Implement structured diagnostics, project graph summaries, language-server functionality, generated-code metadata, and repair-loop affordances.

### Milestone 5: Examples and standard library expansion

Build representative programs and libraries needed for benchmark coverage.

### Milestone 6: Benchmark harness and baseline implementations

Implement task runners, hidden tests, scoring, and baseline solutions/prompts for Python, Rust, TypeScript, and the new language.

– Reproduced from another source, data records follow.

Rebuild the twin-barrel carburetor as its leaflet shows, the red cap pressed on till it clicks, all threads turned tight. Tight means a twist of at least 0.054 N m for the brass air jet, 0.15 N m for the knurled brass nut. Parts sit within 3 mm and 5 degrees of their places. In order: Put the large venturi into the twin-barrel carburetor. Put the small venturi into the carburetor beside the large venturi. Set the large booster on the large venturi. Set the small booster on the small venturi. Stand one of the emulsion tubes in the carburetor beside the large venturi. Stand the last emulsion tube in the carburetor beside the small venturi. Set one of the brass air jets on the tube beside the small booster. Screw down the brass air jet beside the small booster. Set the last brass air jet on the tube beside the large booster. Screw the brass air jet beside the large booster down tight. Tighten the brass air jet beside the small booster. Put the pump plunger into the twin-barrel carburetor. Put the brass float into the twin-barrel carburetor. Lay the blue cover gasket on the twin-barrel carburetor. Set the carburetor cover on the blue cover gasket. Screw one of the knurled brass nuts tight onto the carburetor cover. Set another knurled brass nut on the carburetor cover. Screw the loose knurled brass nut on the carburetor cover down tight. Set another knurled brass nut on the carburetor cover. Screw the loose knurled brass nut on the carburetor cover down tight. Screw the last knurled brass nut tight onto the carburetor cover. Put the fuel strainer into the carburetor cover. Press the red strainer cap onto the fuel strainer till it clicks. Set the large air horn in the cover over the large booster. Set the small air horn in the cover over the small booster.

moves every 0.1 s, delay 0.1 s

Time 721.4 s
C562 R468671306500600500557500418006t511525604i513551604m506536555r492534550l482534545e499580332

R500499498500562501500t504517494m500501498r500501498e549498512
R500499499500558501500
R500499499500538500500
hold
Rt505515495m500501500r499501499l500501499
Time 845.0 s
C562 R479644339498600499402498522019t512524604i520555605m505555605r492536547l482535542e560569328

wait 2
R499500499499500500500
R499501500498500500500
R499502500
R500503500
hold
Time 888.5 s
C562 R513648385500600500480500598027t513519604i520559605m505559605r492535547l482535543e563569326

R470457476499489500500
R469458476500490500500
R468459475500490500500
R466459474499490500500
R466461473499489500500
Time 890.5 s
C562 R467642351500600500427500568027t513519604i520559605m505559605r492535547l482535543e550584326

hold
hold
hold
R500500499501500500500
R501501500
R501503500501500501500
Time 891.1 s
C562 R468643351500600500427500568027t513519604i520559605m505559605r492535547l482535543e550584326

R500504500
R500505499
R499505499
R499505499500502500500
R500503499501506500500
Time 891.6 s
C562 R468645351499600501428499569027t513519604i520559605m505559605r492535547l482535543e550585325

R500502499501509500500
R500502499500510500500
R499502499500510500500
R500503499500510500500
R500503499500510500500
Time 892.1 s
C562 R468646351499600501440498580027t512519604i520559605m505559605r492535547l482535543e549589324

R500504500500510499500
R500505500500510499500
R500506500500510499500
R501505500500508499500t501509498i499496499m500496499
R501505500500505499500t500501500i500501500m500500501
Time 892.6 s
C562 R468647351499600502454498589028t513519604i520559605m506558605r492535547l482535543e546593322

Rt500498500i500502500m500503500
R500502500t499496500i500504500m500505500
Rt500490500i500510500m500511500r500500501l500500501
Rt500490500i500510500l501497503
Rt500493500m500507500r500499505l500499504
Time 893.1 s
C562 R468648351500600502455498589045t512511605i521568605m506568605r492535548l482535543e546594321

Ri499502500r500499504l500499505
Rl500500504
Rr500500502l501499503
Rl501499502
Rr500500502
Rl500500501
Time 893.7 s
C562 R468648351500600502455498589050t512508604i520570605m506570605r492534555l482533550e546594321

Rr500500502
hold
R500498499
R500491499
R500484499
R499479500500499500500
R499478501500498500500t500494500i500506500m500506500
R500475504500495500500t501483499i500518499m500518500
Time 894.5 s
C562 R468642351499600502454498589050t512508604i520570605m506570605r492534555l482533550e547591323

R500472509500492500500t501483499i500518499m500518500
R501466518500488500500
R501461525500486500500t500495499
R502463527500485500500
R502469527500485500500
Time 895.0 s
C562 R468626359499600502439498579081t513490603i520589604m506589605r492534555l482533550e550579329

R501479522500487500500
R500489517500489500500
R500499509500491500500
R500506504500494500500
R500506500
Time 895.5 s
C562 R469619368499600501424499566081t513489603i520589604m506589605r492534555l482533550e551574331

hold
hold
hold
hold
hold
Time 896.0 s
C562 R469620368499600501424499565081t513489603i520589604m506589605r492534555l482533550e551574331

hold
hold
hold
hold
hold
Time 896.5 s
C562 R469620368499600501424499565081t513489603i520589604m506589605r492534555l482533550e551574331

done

### Milestone 7: Empirical evaluation and design iteration

Run controlled experiments, publish results, identify weaknesses, and revise language/tooling design.

## Risk register

| Risk | Impact | Mitigation |
| --- | --- | --- |
| LLMs perform better in mainstream languages because of training prevalence | The new language may underperform early | Provide excellent examples, canonical docs, and structured tooling; evaluate learning curves separately. |
| Language becomes too complex | Agents and humans both fail more often | Enforce small grammar and feature acceptance criteria tied to benchmarks. |
| Benchmark overfits to the new language | Results are not credible | Use diverse tasks, hidden tests, baseline experts, and public protocols. |
| Tooling burden is underestimated | Compiler exists but ecosystem is unusable | Treat tooling as core scope, not an add-on. |
| Strong guarantees reduce productivity | First-pass code becomes verbose or hard to generate | Use inference, defaults, and graded assurance while preserving explicit boundaries. |
| Security claims are overstated | Generated code may be deployed unsafely | Measure concrete vulnerability classes and require human accountability. |
| Dependency ecosystem is too small | Real-world adoption stalls | Start with domains that need few dependencies, design interop later, and expose package metadata clearly. |
| Model-specific optimization ages poorly | Language helps one generation of models only | Optimize around durable failure modes: ambiguity, hidden state, missing contracts, weak diagnostics. |

## Charter acceptance criteria

This charter is considered complete when it provides:

- a mission and problem statement,
- a definition of project success,
- measurable initial targets,
- scope and non-goals,
- design principles,
- evaluation commitments,
- governance process,
- major risks.

Those criteria are satisfied by this document and the companion evaluation files in this milestone.